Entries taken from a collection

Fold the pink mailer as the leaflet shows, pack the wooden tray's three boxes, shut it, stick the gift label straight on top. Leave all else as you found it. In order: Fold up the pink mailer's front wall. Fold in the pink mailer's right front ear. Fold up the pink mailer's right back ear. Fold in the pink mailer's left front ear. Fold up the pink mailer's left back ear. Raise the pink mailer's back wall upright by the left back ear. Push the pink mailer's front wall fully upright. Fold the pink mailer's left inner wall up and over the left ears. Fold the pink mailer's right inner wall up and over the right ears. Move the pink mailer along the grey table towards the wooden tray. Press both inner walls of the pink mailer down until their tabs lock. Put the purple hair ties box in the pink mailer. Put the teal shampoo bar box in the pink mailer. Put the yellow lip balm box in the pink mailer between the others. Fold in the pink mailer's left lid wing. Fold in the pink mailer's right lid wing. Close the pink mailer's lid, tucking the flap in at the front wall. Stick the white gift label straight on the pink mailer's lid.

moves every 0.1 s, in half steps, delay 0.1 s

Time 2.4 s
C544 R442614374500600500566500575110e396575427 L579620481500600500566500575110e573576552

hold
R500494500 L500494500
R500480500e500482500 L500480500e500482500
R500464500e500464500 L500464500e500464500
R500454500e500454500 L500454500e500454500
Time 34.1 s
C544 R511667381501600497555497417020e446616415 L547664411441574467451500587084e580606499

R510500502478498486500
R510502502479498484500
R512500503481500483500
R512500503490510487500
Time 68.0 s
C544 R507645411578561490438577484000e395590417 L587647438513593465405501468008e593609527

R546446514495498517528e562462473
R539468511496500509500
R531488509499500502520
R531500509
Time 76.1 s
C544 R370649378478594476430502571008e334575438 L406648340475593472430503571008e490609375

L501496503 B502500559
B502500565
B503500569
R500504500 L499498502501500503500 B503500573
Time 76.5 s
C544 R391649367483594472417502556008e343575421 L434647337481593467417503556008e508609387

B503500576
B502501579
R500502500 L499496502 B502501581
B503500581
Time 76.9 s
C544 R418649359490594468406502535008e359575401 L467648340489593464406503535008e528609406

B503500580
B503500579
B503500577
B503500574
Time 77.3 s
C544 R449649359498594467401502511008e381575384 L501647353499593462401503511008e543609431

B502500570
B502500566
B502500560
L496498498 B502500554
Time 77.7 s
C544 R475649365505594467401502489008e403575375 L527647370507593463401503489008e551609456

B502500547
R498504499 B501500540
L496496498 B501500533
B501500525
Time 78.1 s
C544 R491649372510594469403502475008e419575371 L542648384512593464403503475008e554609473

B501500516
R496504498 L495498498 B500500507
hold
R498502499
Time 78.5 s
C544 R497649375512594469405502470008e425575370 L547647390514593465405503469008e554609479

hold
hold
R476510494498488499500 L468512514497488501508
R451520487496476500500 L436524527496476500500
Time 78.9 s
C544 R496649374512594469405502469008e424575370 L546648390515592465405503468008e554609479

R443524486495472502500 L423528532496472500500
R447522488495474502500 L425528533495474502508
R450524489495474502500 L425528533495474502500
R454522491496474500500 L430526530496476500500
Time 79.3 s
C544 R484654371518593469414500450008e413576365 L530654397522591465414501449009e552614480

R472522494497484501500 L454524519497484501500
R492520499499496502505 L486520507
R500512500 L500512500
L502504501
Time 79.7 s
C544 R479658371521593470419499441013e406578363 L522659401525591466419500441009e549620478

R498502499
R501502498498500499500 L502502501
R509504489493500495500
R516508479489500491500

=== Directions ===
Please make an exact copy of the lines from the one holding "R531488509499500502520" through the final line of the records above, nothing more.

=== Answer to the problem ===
R531488509499500502520
R531500509
Time 76.1 s
C544 R370649378478594476430502571008e334575438 L406648340475593472430503571008e490609375

L501496503 B502500559
B502500565
B503500569
R500504500 L499498502501500503500 B503500573
Time 76.5 s
C544 R391649367483594472417502556008e343575421 L434647337481593467417503556008e508609387

B503500576
B502501579
R500502500 L499496502 B502501581
B503500581
Time 76.9 s
C544 R418649359490594468406502535008e359575401 L467648340489593464406503535008e528609406

B503500580
B503500579
B503500577
B503500574
Time 77.3 s
C544 R449649359498594467401502511008e381575384 L501647353499593462401503511008e543609431

B502500570
B502500566
B502500560
L496498498 B502500554
Time 77.7 s
C544 R475649365505594467401502489008e403575375 L527647370507593463401503489008e551609456

B502500547
R498504499 B501500540
L496496498 B501500533
B501500525
Time 78.1 s
C544 R491649372510594469403502475008e419575371 L542648384512593464403503475008e554609473

B501500516
R496504498 L495498498 B500500507
hold
R498502499
Time 78.5 s
C544 R497649375512594469405502470008e425575370 L547647390514593465405503469008e554609479

hold
hold
R476510494498488499500 L468512514497488501508
R451520487496476500500 L436524527496476500500
Time 78.9 s
C544 R496649374512594469405502469008e424575370 L546648390515592465405503468008e554609479

R443524486495472502500 L423528532496472500500
R447522488495474502500 L425528533495474502508
R450524489495474502500 L425528533495474502500
R454522491496474500500 L430526530496476500500
Time 79.3 s
C544 R484654371518593469414500450008e413576365 L530654397522591465414501449009e552614480

R472522494497484501500 L454524519497484501500
R492520499499496502505 L486520507
R500512500 L500512500
L502504501
Time 79.7 s
C544 R479658371521593470419499441013e406578363 L522659401525591466419500441009e549620478

R498502499
R501502498498500499500 L502502501
R509504489493500495500
R516508479489500491500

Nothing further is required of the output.